Qui devrait utiliser Ray 3.2 AI et qui devrait chercher ailleurs
Ray 3.2 est conçu spécialement pour les artistes de prévisualisation cinématographique, les agences de publicité, les compositeurs VFX et les studios de jeux vidéo qui ont besoin de transformations vidéo contrôlables et reproductibles avec une qualité de sortie de niveau post-production. L'intégration API et l'export EXR le placent résolument dans les pipelines professionnels. Les gestionnaires de réseaux sociaux apprécieront le recadrage et la génération de formats courts. Cependant, si vous avez seulement besoin de conversion texte-vidéo de base sans contrôle au niveau de l'image, des outils plus simples comme InVideo ou CapCut offrent des résultats plus rapides et moins coûteux. Et comme ray32.net est un point d'accès tiers – et non Luma AI elle-même – les entreprises nécessitant un support direct de Luma pourraient préférer passer par les intégrations fal.ai ou ComfyUI. Le site indique explicitement qu'il n'est pas affilié à Luma AI, Inc., ce qui peut avoir de l'importance pour les équipes soucieuses de la conformité.
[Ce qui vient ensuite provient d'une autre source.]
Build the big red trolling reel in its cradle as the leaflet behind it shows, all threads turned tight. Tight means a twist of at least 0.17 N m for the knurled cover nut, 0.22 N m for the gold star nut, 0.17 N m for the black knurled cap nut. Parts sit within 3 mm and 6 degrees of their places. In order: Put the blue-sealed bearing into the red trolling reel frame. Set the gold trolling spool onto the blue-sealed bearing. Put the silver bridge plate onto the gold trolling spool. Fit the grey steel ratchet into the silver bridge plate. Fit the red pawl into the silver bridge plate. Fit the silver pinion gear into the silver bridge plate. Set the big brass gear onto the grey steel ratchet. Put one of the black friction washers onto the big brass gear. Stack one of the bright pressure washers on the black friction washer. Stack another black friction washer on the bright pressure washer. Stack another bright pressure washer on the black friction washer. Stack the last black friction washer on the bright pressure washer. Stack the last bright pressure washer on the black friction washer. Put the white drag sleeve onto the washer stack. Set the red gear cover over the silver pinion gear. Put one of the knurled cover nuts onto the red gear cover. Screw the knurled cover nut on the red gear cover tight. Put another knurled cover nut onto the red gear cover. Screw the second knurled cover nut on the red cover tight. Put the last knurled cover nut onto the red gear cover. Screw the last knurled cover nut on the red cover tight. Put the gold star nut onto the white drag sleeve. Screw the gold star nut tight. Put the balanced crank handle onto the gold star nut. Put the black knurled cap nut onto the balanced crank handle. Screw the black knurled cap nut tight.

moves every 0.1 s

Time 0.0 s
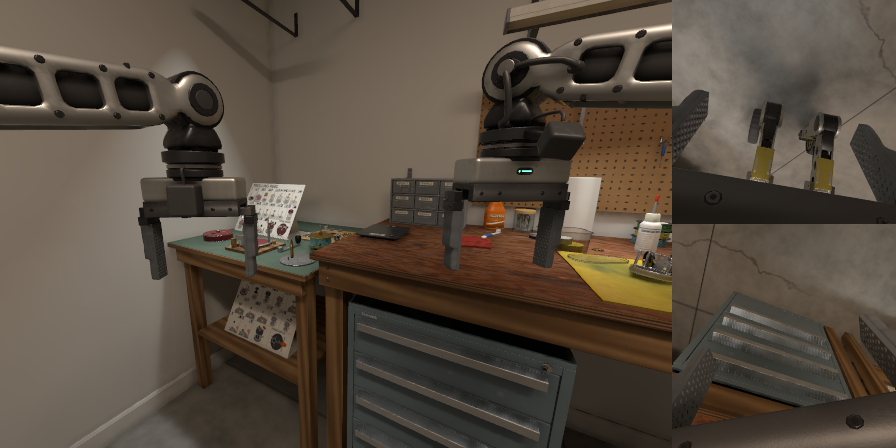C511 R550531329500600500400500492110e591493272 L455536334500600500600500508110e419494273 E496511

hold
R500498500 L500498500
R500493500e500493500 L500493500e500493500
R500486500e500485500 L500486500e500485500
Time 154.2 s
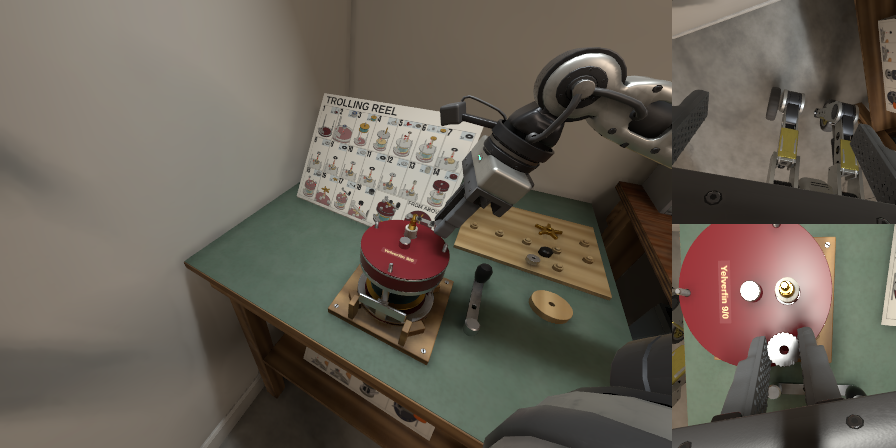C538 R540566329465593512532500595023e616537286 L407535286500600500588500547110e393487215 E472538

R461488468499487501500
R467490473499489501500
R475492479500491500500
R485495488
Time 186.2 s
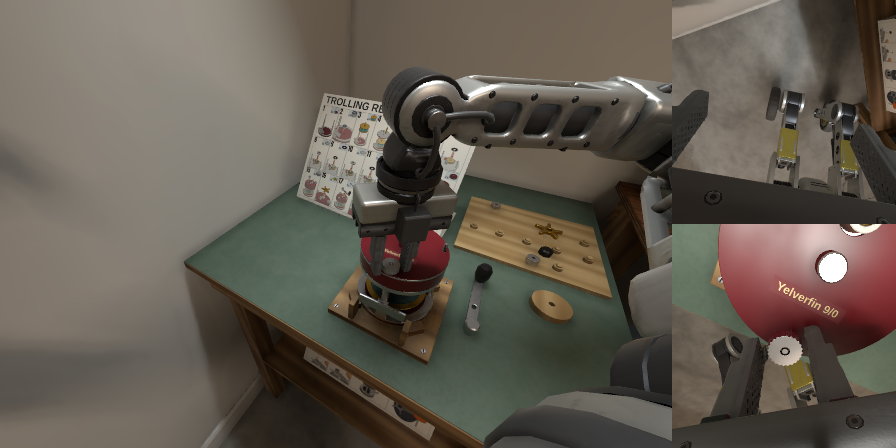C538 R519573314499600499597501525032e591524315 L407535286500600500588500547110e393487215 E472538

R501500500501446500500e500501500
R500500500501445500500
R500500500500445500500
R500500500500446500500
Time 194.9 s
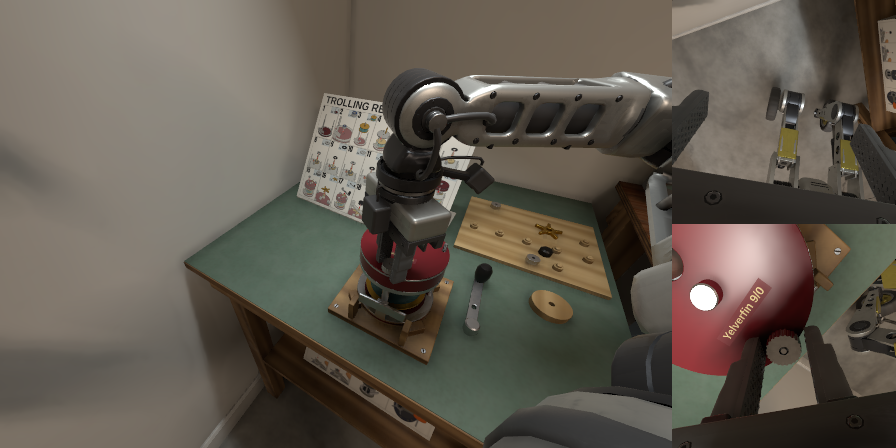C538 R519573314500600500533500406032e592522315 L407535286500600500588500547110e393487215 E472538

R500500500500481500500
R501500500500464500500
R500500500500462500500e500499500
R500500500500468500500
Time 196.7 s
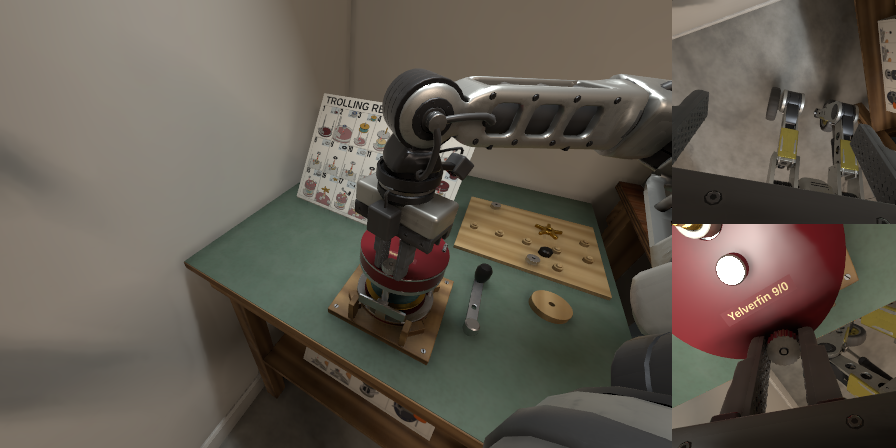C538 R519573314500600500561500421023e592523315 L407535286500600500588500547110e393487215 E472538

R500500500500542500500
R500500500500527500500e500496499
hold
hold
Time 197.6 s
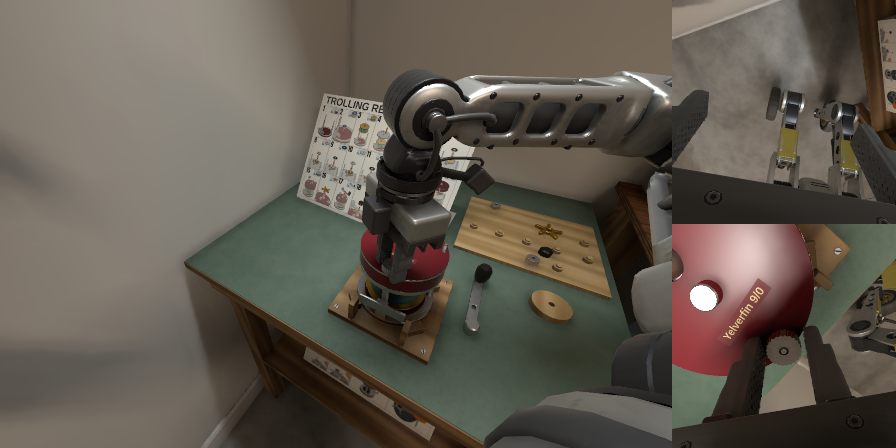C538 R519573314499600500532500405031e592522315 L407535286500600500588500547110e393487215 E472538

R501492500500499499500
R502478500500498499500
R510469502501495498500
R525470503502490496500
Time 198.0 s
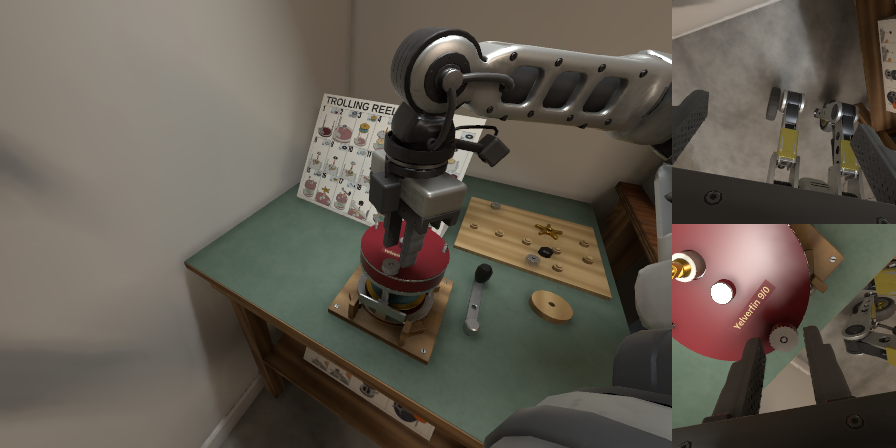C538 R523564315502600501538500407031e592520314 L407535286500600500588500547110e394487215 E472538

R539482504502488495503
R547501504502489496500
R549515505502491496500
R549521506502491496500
Points forts et limites réelles
Le principal atout est le contrôle : 16 images clés par clip, une véritable génération HDR 16 bits et quatre flux de travail dans un seul modèle. La qualité de sortie est visuellement remarquable, avec une cohérence de mouvement rarement vue dans la vidéo IA. L'export EXR et l'accès API le rendent véritablement utile pour les studios. En revanche, Ray 3.2 est centré sur la transformation vidéo ; il ne peut pas générer de texte vers vidéo ni d'image vers vidéo – ces fonctionnalités appartiennent à d'autres modèles Ray. La comparaison du site entre Ray 3, Ray 3.14 et Ray 3.2 clarifie que Ray 3.2 nécessite une vidéo source pour ses modes principaux Montage vidéo et Recadrage. Si vous n'avez pas de séquences existantes, vous devrez vous appuyer sur les autres modèles. De plus, les temps de génération peuvent être plus lents que ceux des concurrents lorsqu'on utilise de nombreuses images clés ou des résolutions élevées, bien que le traitement prioritaire des niveaux supérieurs aide. Les coûts en crédits pour des montages complexes de 20 secondes peuvent épuiser les packs plus rapidement que prévu. Enfin, la nature tierce de ray32.net signifie que vous confiez vos téléversements vidéo et vos demandes de génération à un intermédiaire, donc les projets sensibles en termes de données devraient peser les implications en matière de confidentialité.